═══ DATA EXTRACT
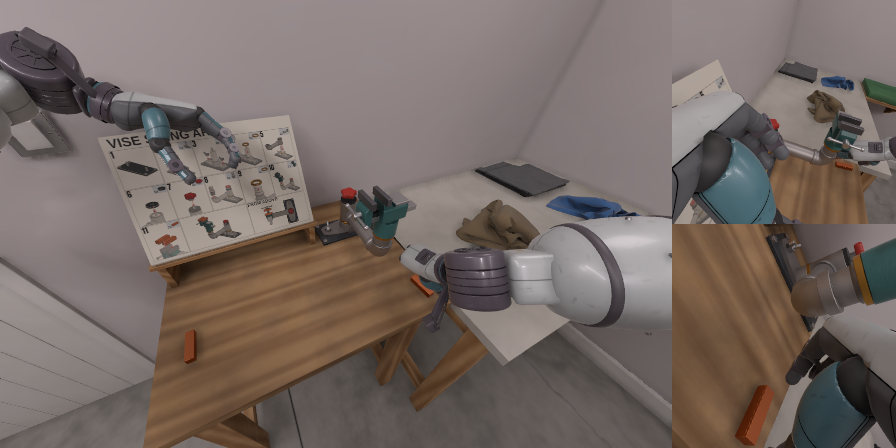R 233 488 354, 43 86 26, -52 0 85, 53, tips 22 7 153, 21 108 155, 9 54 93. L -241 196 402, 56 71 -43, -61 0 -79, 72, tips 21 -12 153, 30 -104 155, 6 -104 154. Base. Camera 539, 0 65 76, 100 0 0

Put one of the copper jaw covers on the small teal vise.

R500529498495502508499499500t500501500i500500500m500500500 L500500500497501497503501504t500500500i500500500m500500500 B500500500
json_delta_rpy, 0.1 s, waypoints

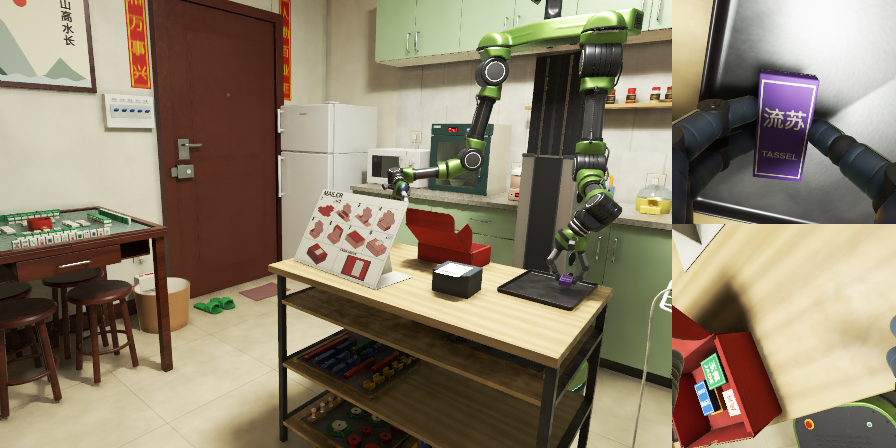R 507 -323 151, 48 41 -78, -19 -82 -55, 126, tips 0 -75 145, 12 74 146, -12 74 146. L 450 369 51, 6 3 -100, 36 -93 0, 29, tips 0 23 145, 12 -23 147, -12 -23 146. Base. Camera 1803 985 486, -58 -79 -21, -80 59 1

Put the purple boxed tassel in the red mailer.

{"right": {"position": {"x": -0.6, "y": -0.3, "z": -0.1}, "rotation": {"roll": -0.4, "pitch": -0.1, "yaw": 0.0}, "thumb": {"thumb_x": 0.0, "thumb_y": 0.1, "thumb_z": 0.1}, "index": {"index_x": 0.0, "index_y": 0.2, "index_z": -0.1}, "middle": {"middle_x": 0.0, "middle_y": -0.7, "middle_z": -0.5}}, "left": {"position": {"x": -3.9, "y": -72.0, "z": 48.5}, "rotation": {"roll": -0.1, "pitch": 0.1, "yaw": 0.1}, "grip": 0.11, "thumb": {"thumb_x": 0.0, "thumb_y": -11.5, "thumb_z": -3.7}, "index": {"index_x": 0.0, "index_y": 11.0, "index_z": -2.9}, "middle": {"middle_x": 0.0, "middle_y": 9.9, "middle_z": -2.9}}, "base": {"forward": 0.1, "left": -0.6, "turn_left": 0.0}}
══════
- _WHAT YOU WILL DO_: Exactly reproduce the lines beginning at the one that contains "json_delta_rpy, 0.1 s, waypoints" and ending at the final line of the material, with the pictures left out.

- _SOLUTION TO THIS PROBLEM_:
json_delta_rpy, 0.1 s, waypoints

R 507 -323 151, 48 41 -78, -19 -82 -55, 126, tips 0 -75 145, 12 74 146, -12 74 146. L 450 369 51, 6 3 -100, 36 -93 0, 29, tips 0 23 145, 12 -23 147, -12 -23 146. Base. Camera 1803 985 486, -58 -79 -21, -80 59 1

Put the purple boxed tassel in the red mailer.

{"right": {"position": {"x": -0.6, "y": -0.3, "z": -0.1}, "rotation": {"roll": -0.4, "pitch": -0.1, "yaw": 0.0}, "thumb": {"thumb_x": 0.0, "thumb_y": 0.1, "thumb_z": 0.1}, "index": {"index_x": 0.0, "index_y": 0.2, "index_z": -0.1}, "middle": {"middle_x": 0.0, "middle_y": -0.7, "middle_z": -0.5}}, "left": {"position": {"x": -3.9, "y": -72.0, "z": 48.5}, "rotation": {"roll": -0.1, "pitch": 0.1, "yaw": 0.1}, "grip": 0.11, "thumb": {"thumb_x": 0.0, "thumb_y": -11.5, "thumb_z": -3.7}, "index": {"index_x": 0.0, "index_y": 11.0, "index_z": -2.9}, "middle": {"middle_x": 0.0, "middle_y": 9.9, "middle_z": -2.9}}, "base": {"forward": 0.1, "left": -0.6, "turn_left": 0.0}}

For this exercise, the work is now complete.